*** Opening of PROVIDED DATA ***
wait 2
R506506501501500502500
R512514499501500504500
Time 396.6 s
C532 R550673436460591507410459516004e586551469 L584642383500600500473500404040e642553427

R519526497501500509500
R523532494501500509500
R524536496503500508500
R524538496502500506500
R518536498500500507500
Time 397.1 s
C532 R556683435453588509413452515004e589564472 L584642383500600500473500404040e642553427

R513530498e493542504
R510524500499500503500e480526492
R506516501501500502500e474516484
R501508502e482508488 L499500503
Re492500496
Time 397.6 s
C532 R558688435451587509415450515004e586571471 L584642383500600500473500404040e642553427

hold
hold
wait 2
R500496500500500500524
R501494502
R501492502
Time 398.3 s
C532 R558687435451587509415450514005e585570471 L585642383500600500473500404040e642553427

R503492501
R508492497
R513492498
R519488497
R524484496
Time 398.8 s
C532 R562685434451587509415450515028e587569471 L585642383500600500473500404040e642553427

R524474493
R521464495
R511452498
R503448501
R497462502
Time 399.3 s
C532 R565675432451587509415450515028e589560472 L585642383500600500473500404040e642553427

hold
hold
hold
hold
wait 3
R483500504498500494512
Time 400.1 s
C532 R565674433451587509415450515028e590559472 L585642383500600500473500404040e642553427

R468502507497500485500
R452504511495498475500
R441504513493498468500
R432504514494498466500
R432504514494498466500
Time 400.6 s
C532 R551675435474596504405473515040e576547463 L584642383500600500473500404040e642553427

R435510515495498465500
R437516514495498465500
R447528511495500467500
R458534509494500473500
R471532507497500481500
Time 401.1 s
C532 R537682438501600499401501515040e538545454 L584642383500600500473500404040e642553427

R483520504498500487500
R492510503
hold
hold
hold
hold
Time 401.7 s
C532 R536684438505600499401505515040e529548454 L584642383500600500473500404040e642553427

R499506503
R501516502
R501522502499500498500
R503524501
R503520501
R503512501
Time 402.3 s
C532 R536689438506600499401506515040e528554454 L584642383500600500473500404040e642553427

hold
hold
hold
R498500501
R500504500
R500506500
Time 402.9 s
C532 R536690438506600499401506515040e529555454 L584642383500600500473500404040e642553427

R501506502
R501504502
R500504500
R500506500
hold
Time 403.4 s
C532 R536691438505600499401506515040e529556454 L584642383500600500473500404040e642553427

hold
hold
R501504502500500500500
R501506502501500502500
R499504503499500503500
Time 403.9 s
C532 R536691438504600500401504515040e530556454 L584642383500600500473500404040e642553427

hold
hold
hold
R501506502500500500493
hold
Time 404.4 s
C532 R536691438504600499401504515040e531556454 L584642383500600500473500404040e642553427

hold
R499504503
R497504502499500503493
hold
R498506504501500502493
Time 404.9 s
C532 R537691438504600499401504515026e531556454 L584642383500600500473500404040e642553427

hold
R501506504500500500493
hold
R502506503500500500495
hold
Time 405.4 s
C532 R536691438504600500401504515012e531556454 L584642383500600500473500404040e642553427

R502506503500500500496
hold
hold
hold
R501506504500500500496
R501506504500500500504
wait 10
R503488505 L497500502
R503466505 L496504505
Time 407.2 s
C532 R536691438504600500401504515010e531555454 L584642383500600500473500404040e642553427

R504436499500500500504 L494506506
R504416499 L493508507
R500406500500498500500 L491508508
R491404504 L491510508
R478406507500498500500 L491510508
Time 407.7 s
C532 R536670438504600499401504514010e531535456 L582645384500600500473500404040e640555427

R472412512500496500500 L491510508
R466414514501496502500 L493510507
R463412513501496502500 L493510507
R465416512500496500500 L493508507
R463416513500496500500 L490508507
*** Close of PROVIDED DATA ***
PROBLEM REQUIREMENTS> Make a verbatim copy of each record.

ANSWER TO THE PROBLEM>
wait 2
R506506501501500502500
R512514499501500504500
Time 396.6 s
C532 R550673436460591507410459516004e586551469 L584642383500600500473500404040e642553427

R519526497501500509500
R523532494501500509500
R524536496503500508500
R524538496502500506500
R518536498500500507500
Time 397.1 s
C532 R556683435453588509413452515004e589564472 L584642383500600500473500404040e642553427

R513530498e493542504
R510524500499500503500e480526492
R506516501501500502500e474516484
R501508502e482508488 L499500503
Re492500496
Time 397.6 s
C532 R558688435451587509415450515004e586571471 L584642383500600500473500404040e642553427

hold
hold
wait 2
R500496500500500500524
R501494502
R501492502
Time 398.3 s
C532 R558687435451587509415450514005e585570471 L585642383500600500473500404040e642553427

R503492501
R508492497
R513492498
R519488497
R524484496
Time 398.8 s
C532 R562685434451587509415450515028e587569471 L585642383500600500473500404040e642553427

R524474493
R521464495
R511452498
R503448501
R497462502
Time 399.3 s
C532 R565675432451587509415450515028e589560472 L585642383500600500473500404040e642553427

hold
hold
hold
hold
wait 3
R483500504498500494512
Time 400.1 s
C532 R565674433451587509415450515028e590559472 L585642383500600500473500404040e642553427

R468502507497500485500
R452504511495498475500
R441504513493498468500
R432504514494498466500
R432504514494498466500
Time 400.6 s
C532 R551675435474596504405473515040e576547463 L584642383500600500473500404040e642553427

R435510515495498465500
R437516514495498465500
R447528511495500467500
R458534509494500473500
R471532507497500481500
Time 401.1 s
C532 R537682438501600499401501515040e538545454 L584642383500600500473500404040e642553427

R483520504498500487500
R492510503
hold
hold
hold
hold
Time 401.7 s
C532 R536684438505600499401505515040e529548454 L584642383500600500473500404040e642553427

R499506503
R501516502
R501522502499500498500
R503524501
R503520501
R503512501
Time 402.3 s
C532 R536689438506600499401506515040e528554454 L584642383500600500473500404040e642553427

hold
hold
hold
R498500501
R500504500
R500506500
Time 402.9 s
C532 R536690438506600499401506515040e529555454 L584642383500600500473500404040e642553427

R501506502
R501504502
R500504500
R500506500
hold
Time 403.4 s
C532 R536691438505600499401506515040e529556454 L584642383500600500473500404040e642553427

hold
hold
R501504502500500500500
R501506502501500502500
R499504503499500503500
Time 403.9 s
C532 R536691438504600500401504515040e530556454 L584642383500600500473500404040e642553427

hold
hold
hold
R501506502500500500493
hold
Time 404.4 s
C532 R536691438504600499401504515040e531556454 L584642383500600500473500404040e642553427

hold
R499504503
R497504502499500503493
hold
R498506504501500502493
Time 404.9 s
C532 R537691438504600499401504515026e531556454 L584642383500600500473500404040e642553427

hold
R501506504500500500493
hold
R502506503500500500495
hold
Time 405.4 s
C532 R536691438504600500401504515012e531556454 L584642383500600500473500404040e642553427

R502506503500500500496
hold
hold
hold
R501506504500500500496
R501506504500500500504
wait 10
R503488505 L497500502
R503466505 L496504505
Time 407.2 s
C532 R536691438504600500401504515010e531555454 L584642383500600500473500404040e642553427

R504436499500500500504 L494506506
R504416499 L493508507
R500406500500498500500 L491508508
R491404504 L491510508
R478406507500498500500 L491510508
Time 407.7 s
C532 R536670438504600499401504514010e531535456 L582645384500600500473500404040e640555427

R472412512500496500500 L491510508
R466414514501496502500 L493510507
R463412513501496502500 L493510507
R465416512500496500500 L493508507
R463416513500496500500 L490508507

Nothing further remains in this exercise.